Ik begon de spierbewegingen opnieuw te leren om weer te lopen in een enorme Transformer-achtige machine die een auto-ambulator wordt genoemd. Na twee weken als intramurale patiënt en nog een aantal weken als poliklinische patiënt in deze instelling, begon ik met fysiotherapie in mijn gemeenschapsziekenhuis, waar ik me het meest thuis voelde. Na drie maanden had ik weer voldoende mobiliteit om met minimale hulp van een wandelstok te lopen en kon ik weer aan het werk.
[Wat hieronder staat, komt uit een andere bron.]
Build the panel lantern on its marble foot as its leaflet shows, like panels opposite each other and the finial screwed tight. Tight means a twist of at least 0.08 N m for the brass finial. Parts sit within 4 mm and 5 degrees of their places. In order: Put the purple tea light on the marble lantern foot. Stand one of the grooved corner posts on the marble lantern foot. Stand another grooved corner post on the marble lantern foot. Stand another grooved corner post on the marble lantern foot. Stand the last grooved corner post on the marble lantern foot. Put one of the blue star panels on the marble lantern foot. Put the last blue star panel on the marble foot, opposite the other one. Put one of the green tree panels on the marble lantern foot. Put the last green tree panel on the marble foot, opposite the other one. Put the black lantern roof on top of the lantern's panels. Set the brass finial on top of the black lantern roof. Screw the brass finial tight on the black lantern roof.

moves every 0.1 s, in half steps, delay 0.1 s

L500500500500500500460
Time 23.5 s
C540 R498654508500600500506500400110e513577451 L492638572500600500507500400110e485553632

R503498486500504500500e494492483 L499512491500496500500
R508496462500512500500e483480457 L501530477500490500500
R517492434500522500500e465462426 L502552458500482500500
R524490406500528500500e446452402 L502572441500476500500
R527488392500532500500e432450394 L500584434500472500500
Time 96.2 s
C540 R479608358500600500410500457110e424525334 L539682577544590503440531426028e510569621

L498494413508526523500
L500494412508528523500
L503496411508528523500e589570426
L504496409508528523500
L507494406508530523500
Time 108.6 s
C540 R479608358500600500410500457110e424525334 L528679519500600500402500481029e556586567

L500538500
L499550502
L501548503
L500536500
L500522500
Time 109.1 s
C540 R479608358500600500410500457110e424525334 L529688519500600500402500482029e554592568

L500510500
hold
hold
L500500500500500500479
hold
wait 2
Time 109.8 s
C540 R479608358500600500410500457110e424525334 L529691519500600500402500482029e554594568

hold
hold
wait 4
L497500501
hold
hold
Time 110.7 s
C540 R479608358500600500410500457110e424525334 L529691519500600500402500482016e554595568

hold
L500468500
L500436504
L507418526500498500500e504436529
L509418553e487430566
Mijn totale vooruitgang sinds dat jaar is ongeveer 90%. Ik heb aanzienlijke zintuiglijke tekorten in mijn handen, benen en voeten en kan de activering van een paar grote spiergroepen nog steeds niet voelen. Ik kan lopen en zelfs een beetje rennen, maar met een loopstoornis die meer overheerst bij extreme kou. Ik werkte met een personal trainer om weer op krachten te komen en begon met yoga voor balans in de eerste jaren na de ziekte. Beide dingen kan ik niet genoeg aanbevelen. Ik heb echter enkele van de grootste beloningen gevonden in Braziliaans jiujitsu (Uha, Gracie Barra!!). Door TM ontbrak het me aan snelheid, balans, spiermassa en coördinatie, en deze op grappling gebaseerde sport heeft me geholpen me veiliger te voelen als ik alleen of met mijn kinderen (die ook trainen) op pad ben. Het beste van alles is dat jiujitsu bijna volledig op de grond is gebaseerd, dus vallen hoort er eigenlijk bij! Ik ontving nederig en dankbaar mijn blauwe band in mei 2018, de grootste fysieke prestatie die ik in 10 jaar had behaald.

Ik heb veel van de pijnlijke details van dit verhaal weggelaten, inclusief de derde keer dat ik huilde, in naam van de beknoptheid. Ik deel het graag als iemand het individueel wil horen. Tot slot wil ik mijn meest oprechte gedachte uit deze ervaring delen: ik heb nooit gevraagd "waarom ik". Want als ik het niet ben, wie dan wel? Mijn dochter? Mijn man? Mijn mama of papa? Echt niet. Ik was en ben nog steeds blij om de last te dragen als het op de een of andere manier betekende dat iemand anders van wie ik hield dat niet deed. Bovendien zijn mijn vastberadenheid en vastberadenheid voor uitdagingen ontembaar geworden en ik koos ervoor om mijn TM te bedanken voor het feit dat ze me een dankbaarder perspectief op het leven hebben gegeven.